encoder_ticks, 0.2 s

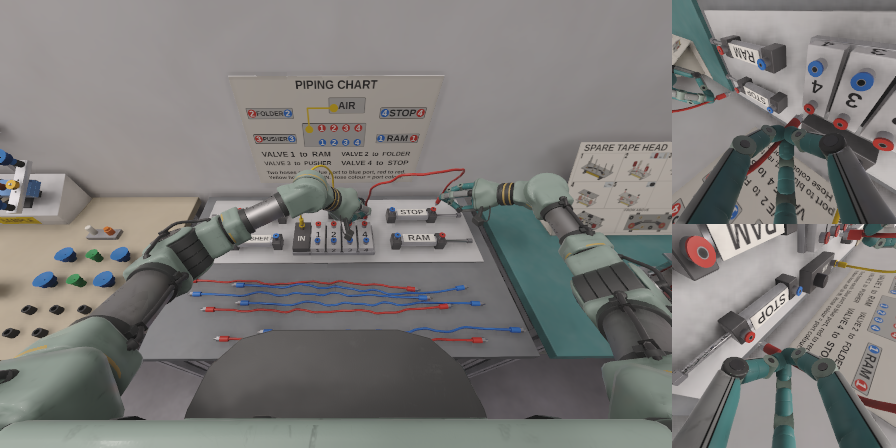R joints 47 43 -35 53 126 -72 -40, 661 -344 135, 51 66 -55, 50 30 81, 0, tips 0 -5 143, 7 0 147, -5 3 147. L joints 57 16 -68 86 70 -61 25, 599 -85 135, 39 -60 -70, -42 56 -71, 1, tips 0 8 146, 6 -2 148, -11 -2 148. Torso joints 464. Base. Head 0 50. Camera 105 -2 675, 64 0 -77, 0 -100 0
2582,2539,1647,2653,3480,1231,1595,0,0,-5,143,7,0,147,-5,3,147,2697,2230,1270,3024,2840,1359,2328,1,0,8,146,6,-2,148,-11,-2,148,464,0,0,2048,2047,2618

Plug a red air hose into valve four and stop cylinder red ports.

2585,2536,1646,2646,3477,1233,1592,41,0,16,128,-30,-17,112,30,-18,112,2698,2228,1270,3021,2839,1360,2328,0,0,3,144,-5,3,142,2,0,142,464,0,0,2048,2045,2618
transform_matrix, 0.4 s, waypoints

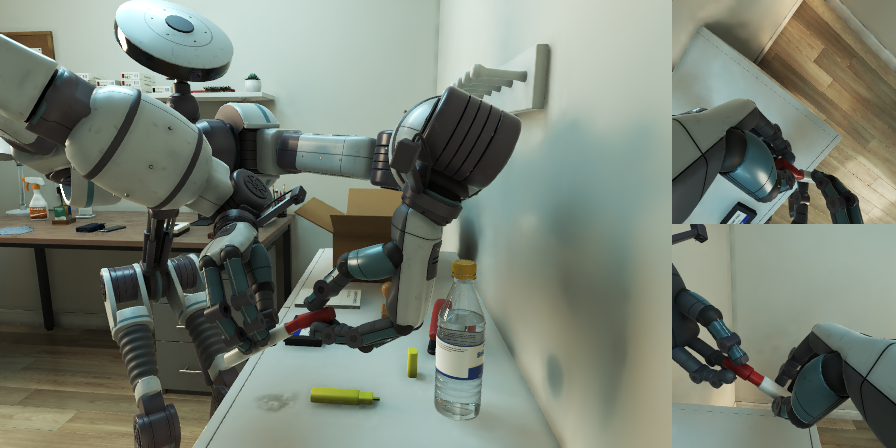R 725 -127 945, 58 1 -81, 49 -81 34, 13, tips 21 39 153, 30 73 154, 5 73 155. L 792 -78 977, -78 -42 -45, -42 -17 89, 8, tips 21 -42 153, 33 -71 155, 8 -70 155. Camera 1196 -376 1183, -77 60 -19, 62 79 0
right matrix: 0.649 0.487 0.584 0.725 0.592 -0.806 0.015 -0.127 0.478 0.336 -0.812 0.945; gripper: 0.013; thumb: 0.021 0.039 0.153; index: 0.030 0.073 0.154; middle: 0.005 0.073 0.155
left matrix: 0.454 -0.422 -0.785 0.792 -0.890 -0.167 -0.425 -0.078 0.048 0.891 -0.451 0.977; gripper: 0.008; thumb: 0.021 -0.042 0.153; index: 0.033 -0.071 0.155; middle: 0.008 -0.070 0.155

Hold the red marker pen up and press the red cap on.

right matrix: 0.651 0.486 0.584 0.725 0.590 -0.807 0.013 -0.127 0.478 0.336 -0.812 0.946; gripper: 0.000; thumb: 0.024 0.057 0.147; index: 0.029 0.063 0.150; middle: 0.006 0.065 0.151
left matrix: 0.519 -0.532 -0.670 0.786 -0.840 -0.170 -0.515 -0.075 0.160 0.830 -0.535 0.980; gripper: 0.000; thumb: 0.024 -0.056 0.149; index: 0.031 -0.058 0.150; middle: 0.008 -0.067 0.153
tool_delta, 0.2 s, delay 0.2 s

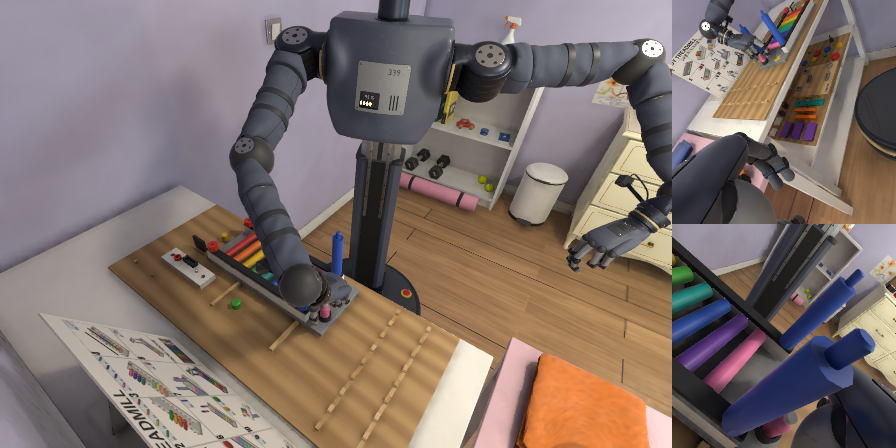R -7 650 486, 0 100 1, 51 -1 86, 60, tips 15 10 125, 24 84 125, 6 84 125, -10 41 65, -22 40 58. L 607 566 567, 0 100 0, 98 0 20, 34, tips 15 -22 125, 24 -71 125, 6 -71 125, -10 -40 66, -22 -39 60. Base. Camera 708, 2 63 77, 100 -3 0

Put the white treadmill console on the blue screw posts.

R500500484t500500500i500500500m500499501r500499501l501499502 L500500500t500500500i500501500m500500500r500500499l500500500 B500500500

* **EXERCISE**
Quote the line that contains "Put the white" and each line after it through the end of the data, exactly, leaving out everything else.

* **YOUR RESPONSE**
Put the white treadmill console on the blue screw posts.

R500500484t500500500i500500500m500499501r500499501l501499502 L500500500t500500500i500501500m500500500r500500499l500500500 B500500500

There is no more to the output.